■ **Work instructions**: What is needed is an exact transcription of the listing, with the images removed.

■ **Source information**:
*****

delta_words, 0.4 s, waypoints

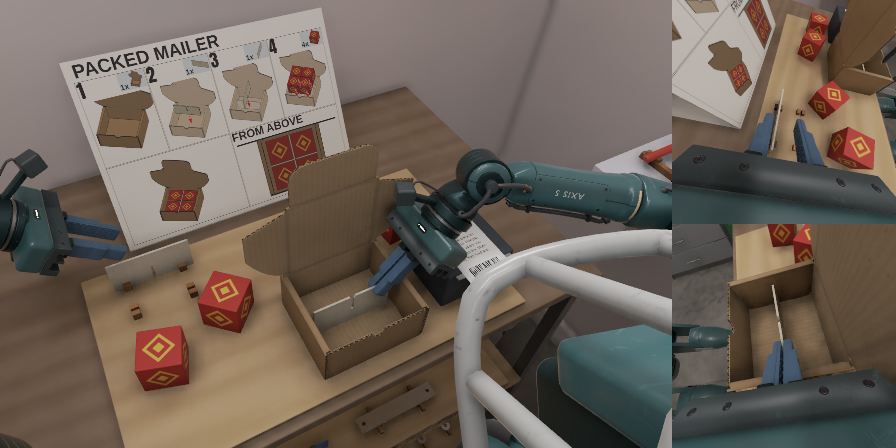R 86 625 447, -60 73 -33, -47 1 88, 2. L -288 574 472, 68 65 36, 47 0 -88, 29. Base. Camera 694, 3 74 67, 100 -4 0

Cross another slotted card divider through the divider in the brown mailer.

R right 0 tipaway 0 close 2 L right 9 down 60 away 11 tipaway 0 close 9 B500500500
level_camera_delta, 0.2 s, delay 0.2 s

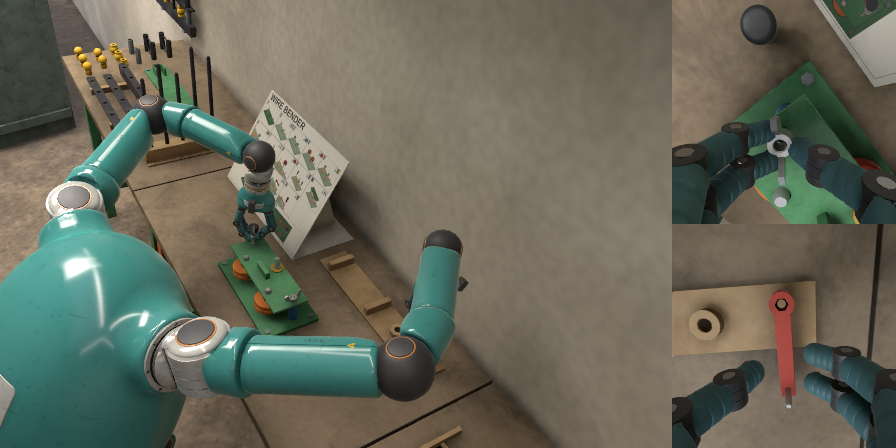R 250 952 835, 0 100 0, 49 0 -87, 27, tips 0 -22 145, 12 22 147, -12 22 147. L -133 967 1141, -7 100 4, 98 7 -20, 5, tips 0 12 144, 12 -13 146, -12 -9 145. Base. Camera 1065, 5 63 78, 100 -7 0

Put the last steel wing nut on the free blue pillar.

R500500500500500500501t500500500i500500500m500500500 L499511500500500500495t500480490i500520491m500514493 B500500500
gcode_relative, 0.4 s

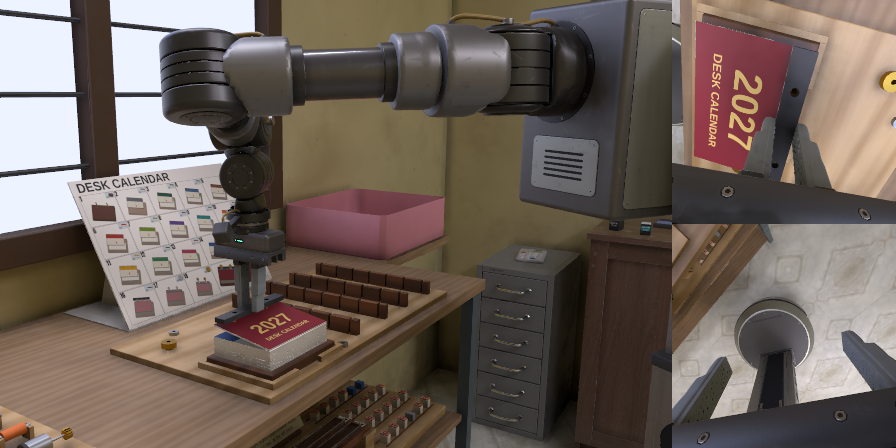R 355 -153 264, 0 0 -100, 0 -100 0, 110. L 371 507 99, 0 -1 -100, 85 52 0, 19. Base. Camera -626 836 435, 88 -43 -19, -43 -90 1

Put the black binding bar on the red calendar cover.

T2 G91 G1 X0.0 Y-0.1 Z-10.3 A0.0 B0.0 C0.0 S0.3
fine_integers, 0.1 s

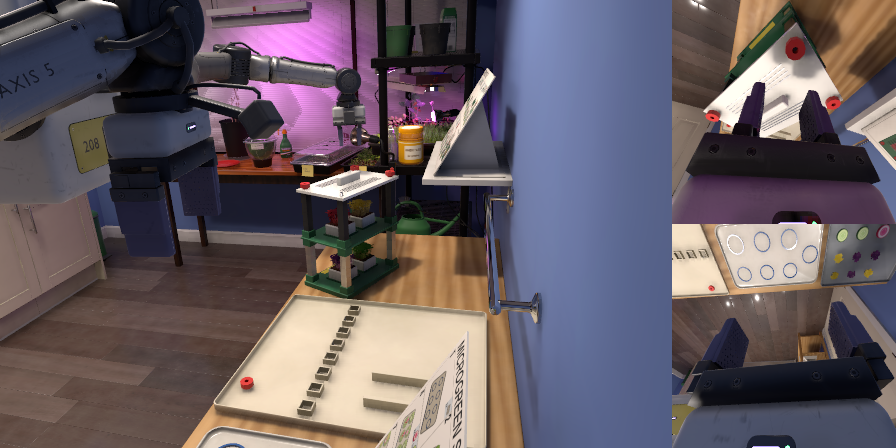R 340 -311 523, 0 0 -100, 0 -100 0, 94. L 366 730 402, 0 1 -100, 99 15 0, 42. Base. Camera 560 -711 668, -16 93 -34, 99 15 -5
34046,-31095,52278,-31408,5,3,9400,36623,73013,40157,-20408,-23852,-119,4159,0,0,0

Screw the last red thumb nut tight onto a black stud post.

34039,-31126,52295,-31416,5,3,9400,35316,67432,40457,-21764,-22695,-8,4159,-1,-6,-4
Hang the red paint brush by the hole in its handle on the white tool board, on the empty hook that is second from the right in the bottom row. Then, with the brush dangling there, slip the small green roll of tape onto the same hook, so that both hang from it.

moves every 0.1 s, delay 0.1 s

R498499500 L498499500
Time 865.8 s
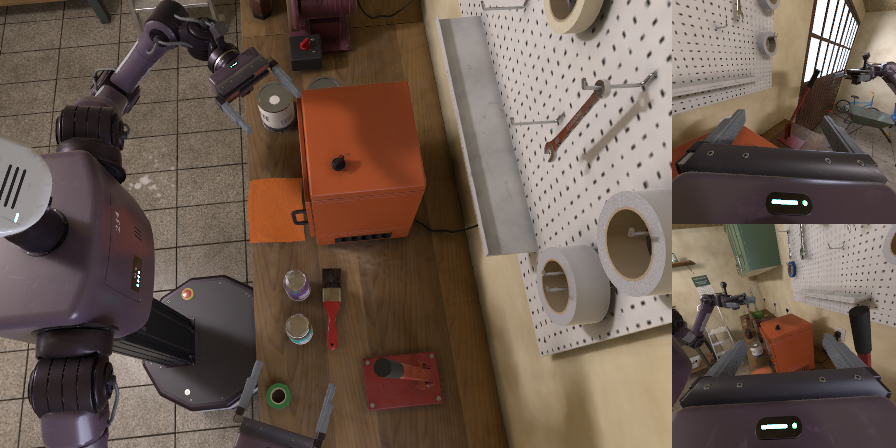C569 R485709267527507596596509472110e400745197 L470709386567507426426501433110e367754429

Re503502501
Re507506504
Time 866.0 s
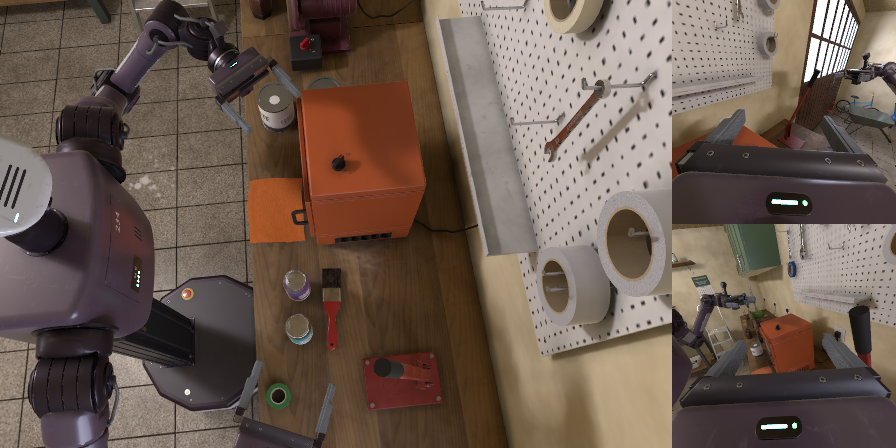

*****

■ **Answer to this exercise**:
delta_words, 0.4 s, waypoints

R 86 625 447, -60 73 -33, -47 1 88, 2. L -288 574 472, 68 65 36, 47 0 -88, 29. Base. Camera 694, 3 74 67, 100 -4 0

Cross another slotted card divider through the divider in the brown mailer.

R right 0 tipaway 0 close 2 L right 9 down 60 away 11 tipaway 0 close 9 B500500500
level_camera_delta, 0.2 s, delay 0.2 s

R 250 952 835, 0 100 0, 49 0 -87, 27, tips 0 -22 145, 12 22 147, -12 22 147. L -133 967 1141, -7 100 4, 98 7 -20, 5, tips 0 12 144, 12 -13 146, -12 -9 145. Base. Camera 1065, 5 63 78, 100 -7 0

Put the last steel wing nut on the free blue pillar.

R500500500500500500501t500500500i500500500m500500500 L499511500500500500495t500480490i500520491m500514493 B500500500
gcode_relative, 0.4 s

R 355 -153 264, 0 0 -100, 0 -100 0, 110. L 371 507 99, 0 -1 -100, 85 52 0, 19. Base. Camera -626 836 435, 88 -43 -19, -43 -90 1

Put the black binding bar on the red calendar cover.

T2 G91 G1 X0.0 Y-0.1 Z-10.3 A0.0 B0.0 C0.0 S0.3
fine_integers, 0.1 s

R 340 -311 523, 0 0 -100, 0 -100 0, 94. L 366 730 402, 0 1 -100, 99 15 0, 42. Base. Camera 560 -711 668, -16 93 -34, 99 15 -5
34046,-31095,52278,-31408,5,3,9400,36623,73013,40157,-20408,-23852,-119,4159,0,0,0

Screw the last red thumb nut tight onto a black stud post.

34039,-31126,52295,-31416,5,3,9400,35316,67432,40457,-21764,-22695,-8,4159,-1,-6,-4
Hang the red paint brush by the hole in its handle on the white tool board, on the empty hook that is second from the right in the bottom row. Then, with the brush dangling there, slip the small green roll of tape onto the same hook, so that both hang from it.

moves every 0.1 s, delay 0.1 s

R498499500 L498499500
Time 865.8 s
C569 R485709267527507596596509472110e400745197 L470709386567507426426501433110e367754429

Re503502501
Re507506504
Time 866.0 s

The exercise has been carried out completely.